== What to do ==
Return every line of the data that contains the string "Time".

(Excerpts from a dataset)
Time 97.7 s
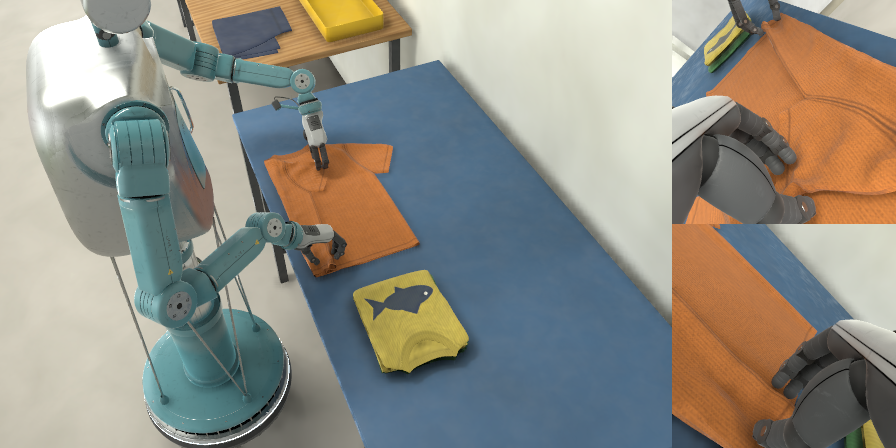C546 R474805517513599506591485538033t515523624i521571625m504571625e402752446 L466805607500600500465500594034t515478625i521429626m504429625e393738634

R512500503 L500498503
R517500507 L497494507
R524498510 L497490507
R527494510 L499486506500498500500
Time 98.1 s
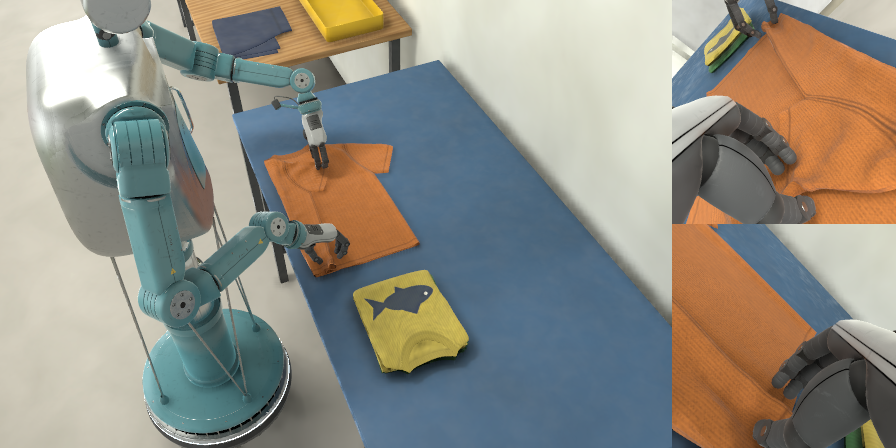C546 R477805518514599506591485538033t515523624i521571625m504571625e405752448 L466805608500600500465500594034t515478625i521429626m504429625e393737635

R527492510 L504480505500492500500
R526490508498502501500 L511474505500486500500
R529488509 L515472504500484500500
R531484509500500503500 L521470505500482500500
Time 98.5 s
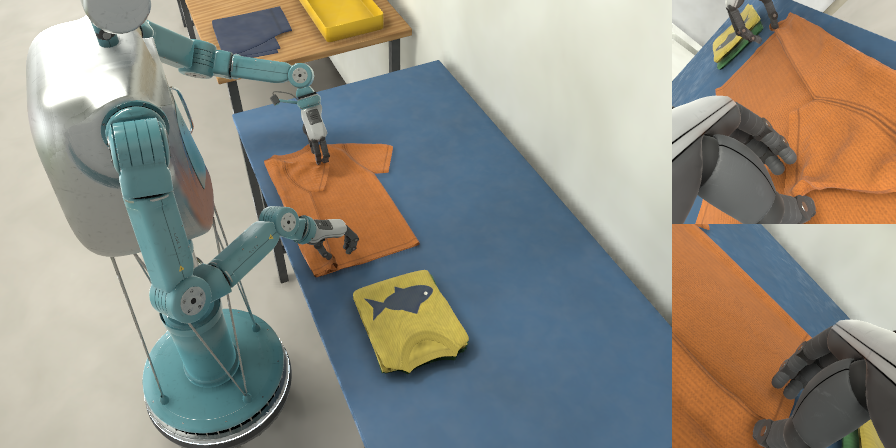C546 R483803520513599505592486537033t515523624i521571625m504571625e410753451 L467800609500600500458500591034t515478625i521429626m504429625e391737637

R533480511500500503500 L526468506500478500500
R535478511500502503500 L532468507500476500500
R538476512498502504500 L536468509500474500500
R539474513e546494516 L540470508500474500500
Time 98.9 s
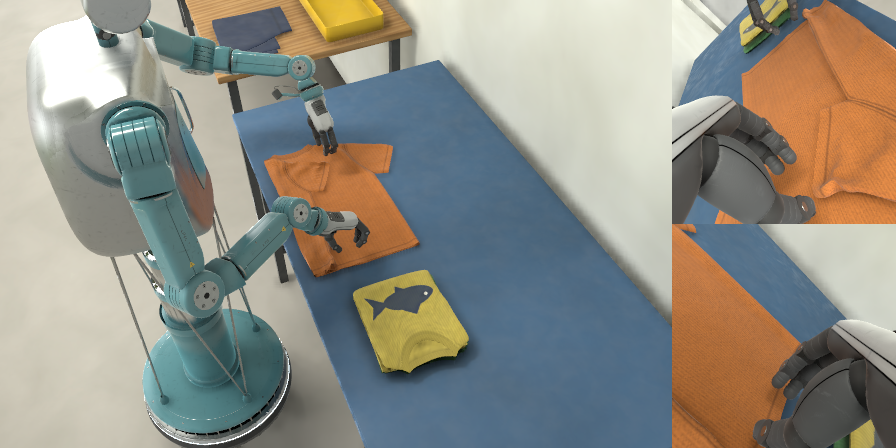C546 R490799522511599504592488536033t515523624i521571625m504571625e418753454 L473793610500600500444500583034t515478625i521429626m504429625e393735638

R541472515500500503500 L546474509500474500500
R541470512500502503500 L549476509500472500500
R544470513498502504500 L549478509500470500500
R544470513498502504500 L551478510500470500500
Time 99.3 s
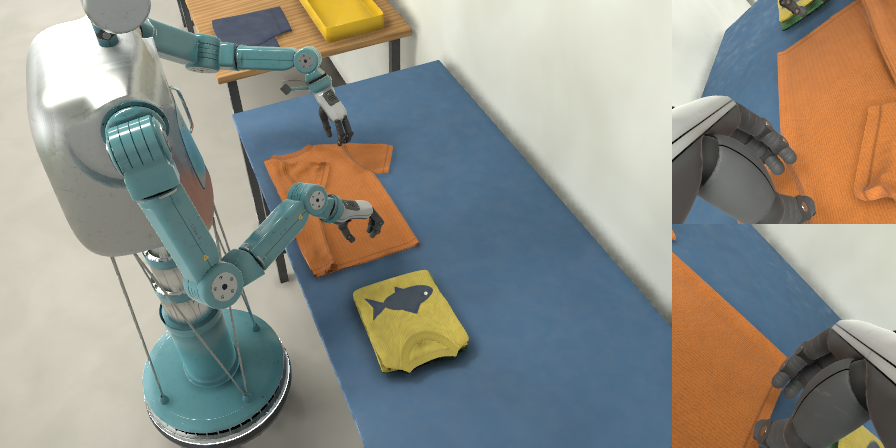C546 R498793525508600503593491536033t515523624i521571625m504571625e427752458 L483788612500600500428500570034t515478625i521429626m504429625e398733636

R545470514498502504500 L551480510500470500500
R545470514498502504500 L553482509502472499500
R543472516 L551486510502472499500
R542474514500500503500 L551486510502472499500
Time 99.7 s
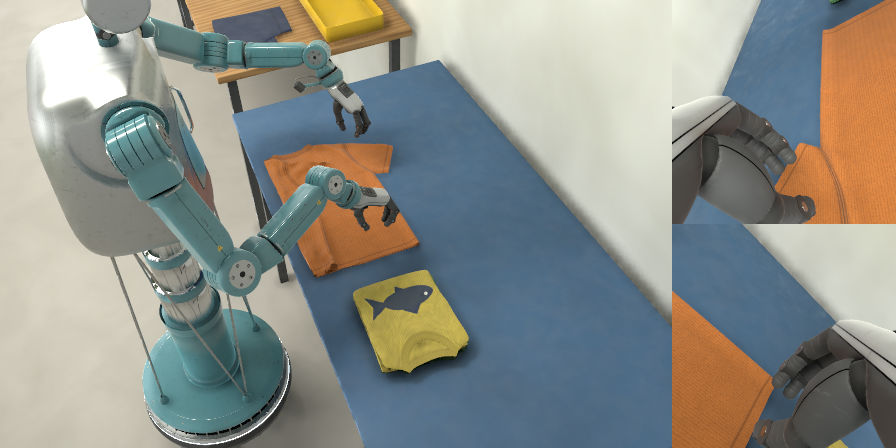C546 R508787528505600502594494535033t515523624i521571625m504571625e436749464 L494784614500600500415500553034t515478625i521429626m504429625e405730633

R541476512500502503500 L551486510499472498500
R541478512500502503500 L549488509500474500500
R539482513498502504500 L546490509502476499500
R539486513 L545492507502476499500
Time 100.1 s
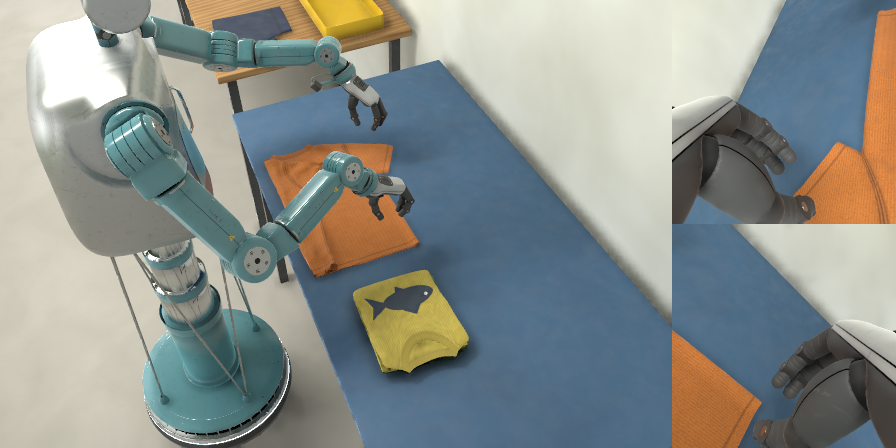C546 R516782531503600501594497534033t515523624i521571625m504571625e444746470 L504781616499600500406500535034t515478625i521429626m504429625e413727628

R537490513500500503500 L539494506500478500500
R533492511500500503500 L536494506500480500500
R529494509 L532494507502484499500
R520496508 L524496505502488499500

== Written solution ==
Time 97.7 s
Time 98.1 s
Time 98.5 s
Time 98.9 s
Time 99.3 s
Time 99.7 s
Time 100.1 s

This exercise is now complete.